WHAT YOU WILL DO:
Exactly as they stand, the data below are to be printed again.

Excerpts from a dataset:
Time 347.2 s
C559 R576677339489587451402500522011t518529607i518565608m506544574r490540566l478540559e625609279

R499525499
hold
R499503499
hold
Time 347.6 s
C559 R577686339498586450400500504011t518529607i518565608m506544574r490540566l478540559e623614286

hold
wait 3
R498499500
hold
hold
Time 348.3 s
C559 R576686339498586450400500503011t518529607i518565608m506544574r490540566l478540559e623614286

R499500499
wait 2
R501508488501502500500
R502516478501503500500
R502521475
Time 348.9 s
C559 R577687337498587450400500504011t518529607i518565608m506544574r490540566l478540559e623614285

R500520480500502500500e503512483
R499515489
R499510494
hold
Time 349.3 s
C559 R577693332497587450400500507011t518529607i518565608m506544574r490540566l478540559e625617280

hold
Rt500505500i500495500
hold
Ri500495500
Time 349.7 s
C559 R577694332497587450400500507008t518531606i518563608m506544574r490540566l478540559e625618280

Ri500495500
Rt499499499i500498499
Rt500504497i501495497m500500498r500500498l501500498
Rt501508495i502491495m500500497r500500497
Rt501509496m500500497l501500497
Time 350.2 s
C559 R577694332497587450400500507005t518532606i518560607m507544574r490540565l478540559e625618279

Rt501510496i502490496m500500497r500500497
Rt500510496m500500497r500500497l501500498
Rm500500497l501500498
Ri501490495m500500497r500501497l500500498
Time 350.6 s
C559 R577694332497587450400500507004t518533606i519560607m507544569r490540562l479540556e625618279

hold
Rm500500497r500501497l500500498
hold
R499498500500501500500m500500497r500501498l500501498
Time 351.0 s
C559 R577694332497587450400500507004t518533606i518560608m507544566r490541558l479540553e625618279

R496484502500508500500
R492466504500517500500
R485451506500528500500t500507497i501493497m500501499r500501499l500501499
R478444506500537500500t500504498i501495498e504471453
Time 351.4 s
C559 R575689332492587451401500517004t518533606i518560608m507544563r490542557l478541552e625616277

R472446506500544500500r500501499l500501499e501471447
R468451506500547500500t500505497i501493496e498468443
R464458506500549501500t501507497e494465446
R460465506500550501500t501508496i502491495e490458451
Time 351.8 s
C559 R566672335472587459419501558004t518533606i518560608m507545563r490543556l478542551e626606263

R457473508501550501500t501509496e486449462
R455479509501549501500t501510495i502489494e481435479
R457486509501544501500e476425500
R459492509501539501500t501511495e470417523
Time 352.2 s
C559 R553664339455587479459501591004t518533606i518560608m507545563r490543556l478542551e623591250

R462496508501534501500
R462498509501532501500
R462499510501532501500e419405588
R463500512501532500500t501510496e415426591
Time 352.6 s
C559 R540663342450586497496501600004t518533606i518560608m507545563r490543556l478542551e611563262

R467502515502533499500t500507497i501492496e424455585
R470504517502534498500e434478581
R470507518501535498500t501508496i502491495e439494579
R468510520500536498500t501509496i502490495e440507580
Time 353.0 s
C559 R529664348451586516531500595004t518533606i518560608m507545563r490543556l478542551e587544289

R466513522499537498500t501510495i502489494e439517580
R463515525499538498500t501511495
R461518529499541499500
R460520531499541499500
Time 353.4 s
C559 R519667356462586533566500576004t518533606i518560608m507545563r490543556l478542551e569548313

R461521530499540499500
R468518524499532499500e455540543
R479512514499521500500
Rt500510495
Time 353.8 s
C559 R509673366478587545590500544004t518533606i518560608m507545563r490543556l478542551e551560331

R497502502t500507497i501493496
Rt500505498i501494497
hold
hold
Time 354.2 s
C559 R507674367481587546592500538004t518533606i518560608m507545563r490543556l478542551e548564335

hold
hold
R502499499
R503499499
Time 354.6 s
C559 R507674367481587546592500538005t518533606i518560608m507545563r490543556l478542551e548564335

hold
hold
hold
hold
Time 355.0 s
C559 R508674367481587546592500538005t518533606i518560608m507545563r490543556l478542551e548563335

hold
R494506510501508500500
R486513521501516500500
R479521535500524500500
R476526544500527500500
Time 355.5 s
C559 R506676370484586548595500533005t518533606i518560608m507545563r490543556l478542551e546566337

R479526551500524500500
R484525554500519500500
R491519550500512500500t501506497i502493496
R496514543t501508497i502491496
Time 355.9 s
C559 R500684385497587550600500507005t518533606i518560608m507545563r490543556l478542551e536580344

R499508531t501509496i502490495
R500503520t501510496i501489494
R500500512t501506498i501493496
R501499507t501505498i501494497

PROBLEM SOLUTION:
Time 347.2 s
C559 R576677339489587451402500522011t518529607i518565608m506544574r490540566l478540559e625609279

R499525499
hold
R499503499
hold
Time 347.6 s
C559 R577686339498586450400500504011t518529607i518565608m506544574r490540566l478540559e623614286

hold
wait 3
R498499500
hold
hold
Time 348.3 s
C559 R576686339498586450400500503011t518529607i518565608m506544574r490540566l478540559e623614286

R499500499
wait 2
R501508488501502500500
R502516478501503500500
R502521475
Time 348.9 s
C559 R577687337498587450400500504011t518529607i518565608m506544574r490540566l478540559e623614285

R500520480500502500500e503512483
R499515489
R499510494
hold
Time 349.3 s
C559 R577693332497587450400500507011t518529607i518565608m506544574r490540566l478540559e625617280

hold
Rt500505500i500495500
hold
Ri500495500
Time 349.7 s
C559 R577694332497587450400500507008t518531606i518563608m506544574r490540566l478540559e625618280

Ri500495500
Rt499499499i500498499
Rt500504497i501495497m500500498r500500498l501500498
Rt501508495i502491495m500500497r500500497
Rt501509496m500500497l501500497
Time 350.2 s
C559 R577694332497587450400500507005t518532606i518560607m507544574r490540565l478540559e625618279

Rt501510496i502490496m500500497r500500497
Rt500510496m500500497r500500497l501500498
Rm500500497l501500498
Ri501490495m500500497r500501497l500500498
Time 350.6 s
C559 R577694332497587450400500507004t518533606i519560607m507544569r490540562l479540556e625618279

hold
Rm500500497r500501497l500500498
hold
R499498500500501500500m500500497r500501498l500501498
Time 351.0 s
C559 R577694332497587450400500507004t518533606i518560608m507544566r490541558l479540553e625618279

R496484502500508500500
R492466504500517500500
R485451506500528500500t500507497i501493497m500501499r500501499l500501499
R478444506500537500500t500504498i501495498e504471453
Time 351.4 s
C559 R575689332492587451401500517004t518533606i518560608m507544563r490542557l478541552e625616277

R472446506500544500500r500501499l500501499e501471447
R468451506500547500500t500505497i501493496e498468443
R464458506500549501500t501507497e494465446
R460465506500550501500t501508496i502491495e490458451
Time 351.8 s
C559 R566672335472587459419501558004t518533606i518560608m507545563r490543556l478542551e626606263

R457473508501550501500t501509496e486449462
R455479509501549501500t501510495i502489494e481435479
R457486509501544501500e476425500
R459492509501539501500t501511495e470417523
Time 352.2 s
C559 R553664339455587479459501591004t518533606i518560608m507545563r490543556l478542551e623591250

R462496508501534501500
R462498509501532501500
R462499510501532501500e419405588
R463500512501532500500t501510496e415426591
Time 352.6 s
C559 R540663342450586497496501600004t518533606i518560608m507545563r490543556l478542551e611563262

R467502515502533499500t500507497i501492496e424455585
R470504517502534498500e434478581
R470507518501535498500t501508496i502491495e439494579
R468510520500536498500t501509496i502490495e440507580
Time 353.0 s
C559 R529664348451586516531500595004t518533606i518560608m507545563r490543556l478542551e587544289

R466513522499537498500t501510495i502489494e439517580
R463515525499538498500t501511495
R461518529499541499500
R460520531499541499500
Time 353.4 s
C559 R519667356462586533566500576004t518533606i518560608m507545563r490543556l478542551e569548313

R461521530499540499500
R468518524499532499500e455540543
R479512514499521500500
Rt500510495
Time 353.8 s
C559 R509673366478587545590500544004t518533606i518560608m507545563r490543556l478542551e551560331

R497502502t500507497i501493496
Rt500505498i501494497
hold
hold
Time 354.2 s
C559 R507674367481587546592500538004t518533606i518560608m507545563r490543556l478542551e548564335

hold
hold
R502499499
R503499499
Time 354.6 s
C559 R507674367481587546592500538005t518533606i518560608m507545563r490543556l478542551e548564335

hold
hold
hold
hold
Time 355.0 s
C559 R508674367481587546592500538005t518533606i518560608m507545563r490543556l478542551e548563335

hold
R494506510501508500500
R486513521501516500500
R479521535500524500500
R476526544500527500500
Time 355.5 s
C559 R506676370484586548595500533005t518533606i518560608m507545563r490543556l478542551e546566337

R479526551500524500500
R484525554500519500500
R491519550500512500500t501506497i502493496
R496514543t501508497i502491496
Time 355.9 s
C559 R500684385497587550600500507005t518533606i518560608m507545563r490543556l478542551e536580344

R499508531t501509496i502490495
R500503520t501510496i501489494
R500500512t501506498i501493496
R501499507t501505498i501494497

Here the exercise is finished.